Zulfikar Ghose rediscovers the work of Theodore Roethke:
There are some reputations that fall into cryonic hibernation and are brought back to life when the epidemic of neglect and forgetfulness has passed. One of the American poets whose books I looked at again was Theodore Roethke (pronounced “Rhett-key”) who died aged 55 a few months after Plath in 1963. I had never doubted his major status and not having re-read him for some years, my high estimation of him was based largely on the retrospective pleasure that performs its charming dance in one’s memory from time to time when we remember past happiness. Now re-reading him more than confirmed that former high regard: some of the poems in his last book, ‘The Far Field’, are the work of an extraordinary imagination and constitute poetry of a wondrous metaphysical depth. One would have to go back to Eliot’s ‘Four Quartets’ to find poetry of comparable beauty.

Heightened Conversation


Patrick Friesen is a fan of Raoul Fernandes's poetry (sample poem here).
Raoul creates his own voice, a voice of heightened conversation. You wish people spoke that way, but they don’t. They could. The rhythms are drawn-out but tightened by a skillful balance of talk and precise image. The images are sometimes startling and unexpected. Raoul also occasionally employs unusual word orders making the reader see/hear the line a little differently. It feels as if his voice is on the verge of finding another texture, a deepening, but that may simply be an air of anticipation, as if one is watching the headlights of a car appearing and reappearing as it approaches on a hilly road. What could arrive is danger.

Sunday, 24 May 2015

The Pay Back



Irish poet Elaine Feeney is interviewed about her poem "Mass":
Maeve Mulrennan: I prepared for this interview by listening to your work rather than reading it, and I was wondering about your poem, "Mass," which you performed to the camera. Did you find that an intense thing to do?
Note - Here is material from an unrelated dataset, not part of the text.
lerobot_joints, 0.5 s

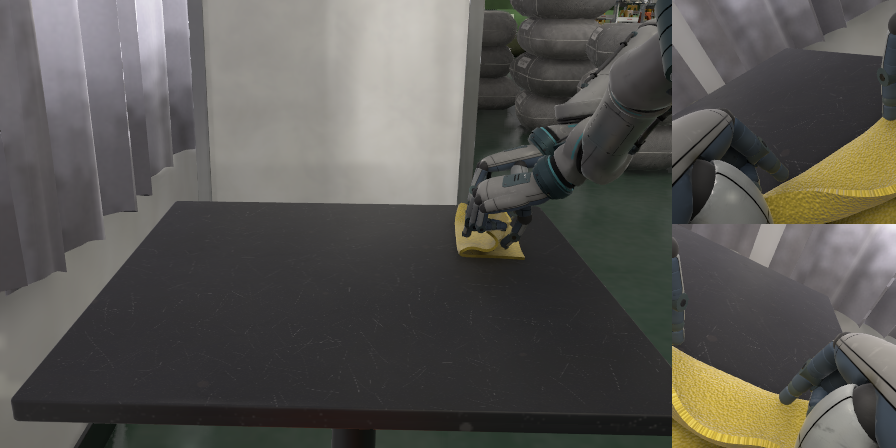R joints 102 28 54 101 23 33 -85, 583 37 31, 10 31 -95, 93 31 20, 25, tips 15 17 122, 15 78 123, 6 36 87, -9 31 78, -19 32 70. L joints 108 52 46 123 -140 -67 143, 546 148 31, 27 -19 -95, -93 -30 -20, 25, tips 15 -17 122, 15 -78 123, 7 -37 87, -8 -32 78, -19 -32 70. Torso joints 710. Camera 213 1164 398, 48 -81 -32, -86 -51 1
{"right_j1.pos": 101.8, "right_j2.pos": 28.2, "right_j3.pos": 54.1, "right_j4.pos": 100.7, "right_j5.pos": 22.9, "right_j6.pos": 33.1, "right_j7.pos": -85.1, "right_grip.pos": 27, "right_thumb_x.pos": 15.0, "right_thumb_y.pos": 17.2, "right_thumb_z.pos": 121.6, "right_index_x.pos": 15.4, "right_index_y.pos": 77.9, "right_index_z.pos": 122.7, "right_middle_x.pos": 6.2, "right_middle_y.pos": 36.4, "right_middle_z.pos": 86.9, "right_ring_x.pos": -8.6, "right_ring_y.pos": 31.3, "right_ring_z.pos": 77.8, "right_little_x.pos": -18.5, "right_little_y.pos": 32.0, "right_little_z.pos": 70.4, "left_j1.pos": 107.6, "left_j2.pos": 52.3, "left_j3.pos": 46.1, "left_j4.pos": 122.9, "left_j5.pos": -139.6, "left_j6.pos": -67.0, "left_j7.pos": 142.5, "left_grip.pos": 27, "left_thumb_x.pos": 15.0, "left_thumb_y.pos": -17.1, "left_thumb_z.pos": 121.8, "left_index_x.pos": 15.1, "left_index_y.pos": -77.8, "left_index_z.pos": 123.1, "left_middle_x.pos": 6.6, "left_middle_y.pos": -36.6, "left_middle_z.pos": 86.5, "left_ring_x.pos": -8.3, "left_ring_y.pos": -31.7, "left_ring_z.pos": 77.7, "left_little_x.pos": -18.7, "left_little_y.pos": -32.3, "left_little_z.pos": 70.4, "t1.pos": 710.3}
Elaine Feeney: Colm Keegan told me that he was talking to Séamus Rutledge about that poem, joking that it should have been nominated as the poem for Ireland. There was no decent recording of it, so Colm recommended that I record the poem and put it on YouTube. It was a scary experience, I did it in my house, I put it out there and within minutes it got two thumbs down in the comments section—probably from the local bishops!

MM: I’d find that so frustrating! I’d love to know who those two people were.

EF: "Mass" is not supposed to sit well, people are supposed to find it uncomfortable. Some people think that "list poems" don’t work and I agree to a certain extent, but this works as a list-piece. We had to listen to enough mass growing up, so this is the pay back. Some people are shocked when it turns nasty at the end, mentioning homophobia and how there won’t ever be a women’s mass. It is easier to delude ourselves and keep going to mass. When I see crowds going to mass it unnerves me.